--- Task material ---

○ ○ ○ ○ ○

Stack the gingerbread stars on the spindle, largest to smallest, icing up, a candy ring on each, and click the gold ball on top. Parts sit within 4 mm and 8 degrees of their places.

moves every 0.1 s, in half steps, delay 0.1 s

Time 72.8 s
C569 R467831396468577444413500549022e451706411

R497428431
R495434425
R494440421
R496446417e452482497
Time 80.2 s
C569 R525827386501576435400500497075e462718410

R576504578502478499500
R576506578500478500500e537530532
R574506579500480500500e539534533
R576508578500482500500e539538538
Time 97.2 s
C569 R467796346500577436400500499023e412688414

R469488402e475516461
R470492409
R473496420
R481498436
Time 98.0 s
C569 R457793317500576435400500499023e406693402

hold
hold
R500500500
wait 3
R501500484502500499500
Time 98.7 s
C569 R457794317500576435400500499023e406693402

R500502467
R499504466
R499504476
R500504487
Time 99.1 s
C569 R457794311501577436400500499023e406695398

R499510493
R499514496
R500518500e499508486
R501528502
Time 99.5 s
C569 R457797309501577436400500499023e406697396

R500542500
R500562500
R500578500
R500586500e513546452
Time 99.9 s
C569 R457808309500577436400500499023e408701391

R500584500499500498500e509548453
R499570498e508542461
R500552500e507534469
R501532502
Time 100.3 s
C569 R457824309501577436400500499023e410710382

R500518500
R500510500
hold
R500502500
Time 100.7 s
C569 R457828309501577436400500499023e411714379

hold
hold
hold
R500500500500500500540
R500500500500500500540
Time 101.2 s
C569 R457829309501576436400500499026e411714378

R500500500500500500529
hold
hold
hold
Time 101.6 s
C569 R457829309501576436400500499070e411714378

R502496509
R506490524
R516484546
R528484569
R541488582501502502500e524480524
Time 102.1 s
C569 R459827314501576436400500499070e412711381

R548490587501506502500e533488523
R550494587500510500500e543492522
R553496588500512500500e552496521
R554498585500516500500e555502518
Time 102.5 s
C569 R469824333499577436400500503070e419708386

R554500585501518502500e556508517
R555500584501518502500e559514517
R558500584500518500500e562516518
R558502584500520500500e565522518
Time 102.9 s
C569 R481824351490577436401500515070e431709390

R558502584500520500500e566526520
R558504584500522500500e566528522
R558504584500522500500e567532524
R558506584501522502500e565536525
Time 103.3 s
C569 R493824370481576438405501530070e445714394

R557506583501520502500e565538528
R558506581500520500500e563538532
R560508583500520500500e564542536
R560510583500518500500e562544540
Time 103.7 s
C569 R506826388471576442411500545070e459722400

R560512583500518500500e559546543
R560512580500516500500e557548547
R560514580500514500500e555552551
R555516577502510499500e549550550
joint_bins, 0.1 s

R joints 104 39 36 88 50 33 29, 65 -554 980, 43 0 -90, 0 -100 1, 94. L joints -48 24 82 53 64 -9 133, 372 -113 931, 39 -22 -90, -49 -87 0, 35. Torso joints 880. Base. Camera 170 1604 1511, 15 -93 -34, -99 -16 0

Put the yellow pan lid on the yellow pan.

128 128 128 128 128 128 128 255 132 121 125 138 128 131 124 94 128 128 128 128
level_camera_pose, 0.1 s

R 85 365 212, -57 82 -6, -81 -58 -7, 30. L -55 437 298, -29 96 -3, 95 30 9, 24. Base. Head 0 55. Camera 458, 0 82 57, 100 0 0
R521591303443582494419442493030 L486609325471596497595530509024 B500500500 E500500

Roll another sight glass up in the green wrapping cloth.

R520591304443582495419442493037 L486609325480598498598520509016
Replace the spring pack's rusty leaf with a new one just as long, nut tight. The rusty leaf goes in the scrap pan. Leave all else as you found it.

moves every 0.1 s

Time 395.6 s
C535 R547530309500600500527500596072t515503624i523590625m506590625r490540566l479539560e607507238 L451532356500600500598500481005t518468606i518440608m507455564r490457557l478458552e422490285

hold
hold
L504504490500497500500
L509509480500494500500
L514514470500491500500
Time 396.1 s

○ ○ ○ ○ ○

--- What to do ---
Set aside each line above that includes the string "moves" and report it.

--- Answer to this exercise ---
moves every 0.1 s, in half steps, delay 0.1 s
moves every 0.1 s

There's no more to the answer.